Shockingly, only 27 percent of doctors could correctly diagnosis malaria with anemia, and 29 percent could correctly diagnose diarrhea with severe dehydration — two leading causes of death for Tanzanians.
4. Nevertheless, Tanzania’s economic growth record has been fairly strong
In some cases, Tanzania’s new statistics law is futile. For instance, lots of interesting data on Tanzania is collected from outer space. Recent research using NASA’s “Night Lights” shows that increases in luminosity viewed from space correlate pretty well with economic growth. Researchers can use the night lights to validate official national accounts data, and in the case of Tanzania, the two seem to roughly agree (see Figure 6b here).
Officially, Tanzania has been growing at a healthy 7 percent for the past decade, and Tanzania’s ruling party, Chama Cha Mapinduzi (CCM), is eager to run on that track record. It seems the party has nothing to fear from independent data collection — though there’s not much the party leaders could do about it anyway.
5. And most Tanzanians are satisfied with their democracy
A majority of Tanzanians support democracy over authoritarian rule, and more than two-thirds consider Tanzania to be a democracy and say they’re satisfied with its performance — even if it may soon be a crime to report that fact.

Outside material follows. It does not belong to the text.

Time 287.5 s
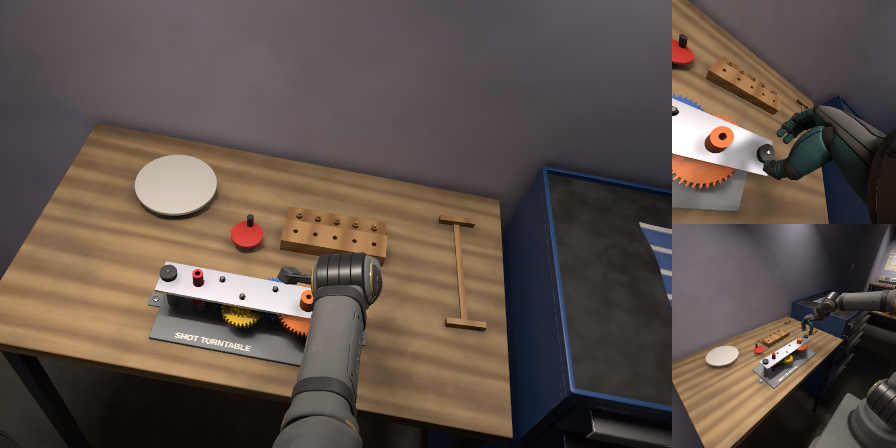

This finding comes from the Afrobarometer survey run by REPOA in Tanzania, a think tank with a fairly collaborative relationship with the government. Suffice it to say that if the new statistics bill indeed becomes law, selective enforcement is almost guaranteed.
The foreign aid donors who finance much of the independent data on Tanzania’s development are beyond the reach of this new crackdown — but the Tanzanian researchers, journalists, and activists who are pioneering a more open, evidence-based policy conversation may not be so lucky.
As the saying goes, “you are entitled to your own opinion; you are not entitled to your own facts.” Tanzania’s parliament seems to have embraced the message, but missed the point.